We desperately need to bring back regulation of the finanacial industry. This is not socialism, or over-reaction. I simply propose re-instating the regulations that were put in place after the Great Depression that served us so well for so many years (with a couple of common sense additions!)
1. Bring back Glass-Steagall.
2. Eliminate regional and (especially) national banks. This is a very new thing, allowing banks to be larger than statewide. Letting banks be national has not provided any benefits to consumers or society, it has just allowed CEO-s and deal-makers to satisfy their egos. 3. Regulate credit cards exactly as we do banks. Banks are not allowed to charge usurious interest, yet credit cards get away with it all the time. That was one of the main reasons they were invented - as a way to sneak around the existing bank regulations. Bring them into the regulatory fold!

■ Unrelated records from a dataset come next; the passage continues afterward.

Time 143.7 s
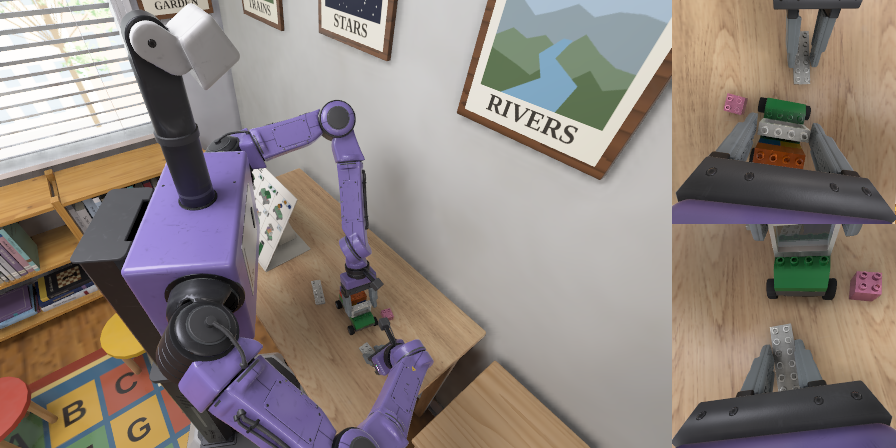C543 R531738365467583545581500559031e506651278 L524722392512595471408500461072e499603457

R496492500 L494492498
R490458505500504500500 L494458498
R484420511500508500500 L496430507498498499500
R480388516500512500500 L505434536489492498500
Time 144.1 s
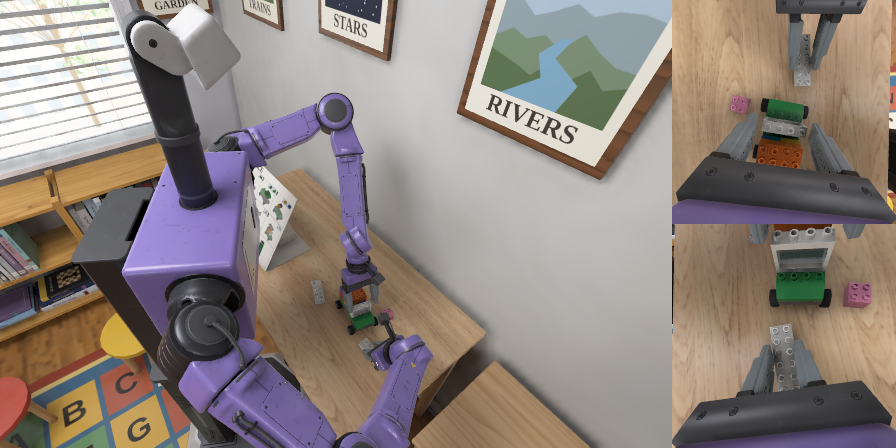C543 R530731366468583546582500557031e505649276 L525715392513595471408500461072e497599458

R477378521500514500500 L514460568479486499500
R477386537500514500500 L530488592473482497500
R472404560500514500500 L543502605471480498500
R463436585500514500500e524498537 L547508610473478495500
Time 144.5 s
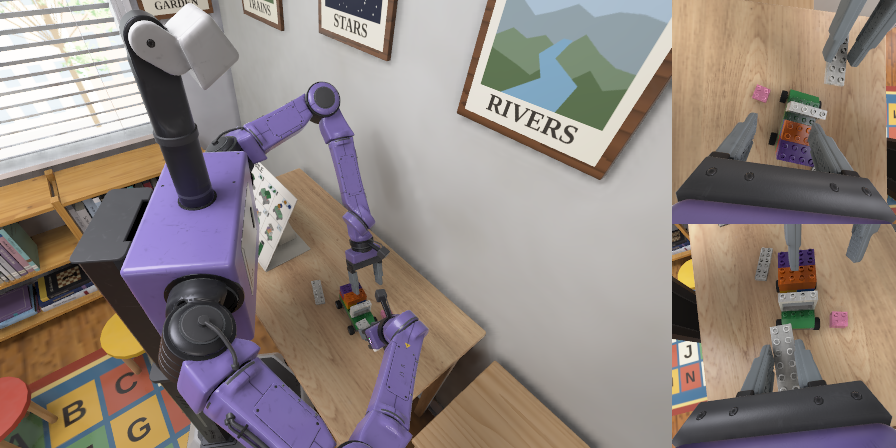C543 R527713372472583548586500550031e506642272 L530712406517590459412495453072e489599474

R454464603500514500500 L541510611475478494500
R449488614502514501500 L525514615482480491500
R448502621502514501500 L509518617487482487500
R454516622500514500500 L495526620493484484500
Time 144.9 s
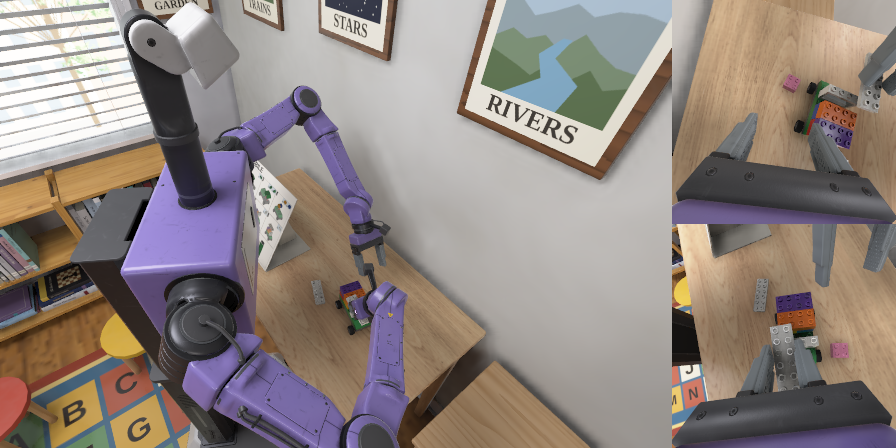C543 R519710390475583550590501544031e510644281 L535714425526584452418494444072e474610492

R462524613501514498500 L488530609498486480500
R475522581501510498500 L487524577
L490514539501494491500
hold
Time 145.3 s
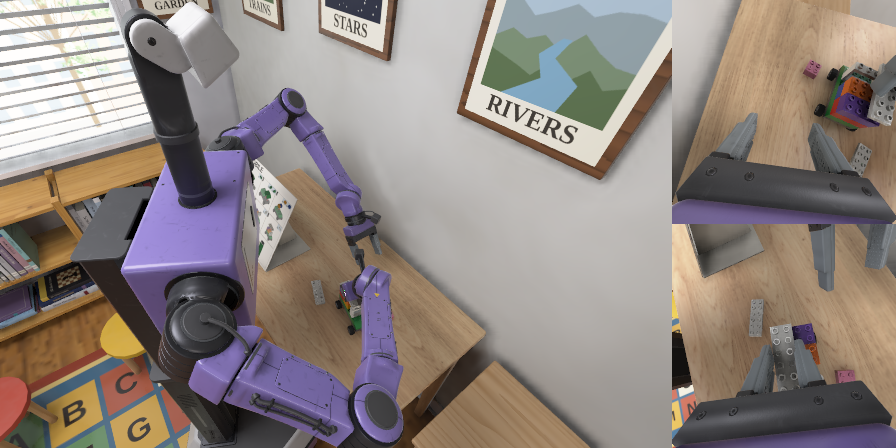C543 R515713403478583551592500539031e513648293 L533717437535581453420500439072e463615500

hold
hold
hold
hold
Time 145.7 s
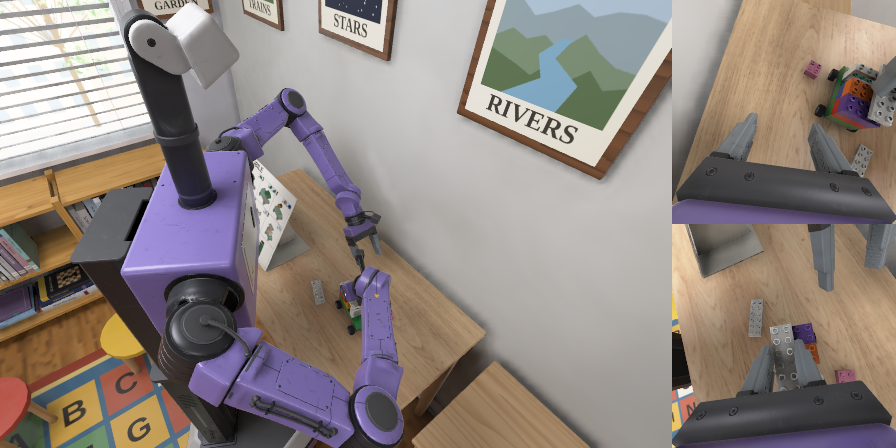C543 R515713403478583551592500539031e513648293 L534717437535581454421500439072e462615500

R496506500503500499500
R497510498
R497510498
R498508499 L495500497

4. eliminate the shadow stock and bond trading markets. These are being used to drastically manipulate the stock market, and to give insiders an edge (all legal right now). This is what the robber barons did in the gilded age. It is back, and needs to be eliminated.
5. Charge the SEC or some government agency with monitoring new "financial vehicles". Lack of oversight is why derivatives and CDO's and their ilk were created. They are not new, creative ways to do finance, nor are they the "wave of the future". They are created solely as a means of circumventing existing regulations, so the "inventors" can cash in on huge profits for activities that should be either banned or regulated.
6. Break apart investment and "real" and commercial banks, as was the case for most of the period since the Great Depression. All of those protections were put in place for valid reasons, and were cast aside by profiteers.
Doing these things will go a long way towards restoring balance. No socialism, just common sense regulation.
I'll support #1, 4, and 5. Your other proposals are counter-productive. I will also comment that you have seriously misjudged the reasons for #4 and 5. The idea is good, your rationale is poor.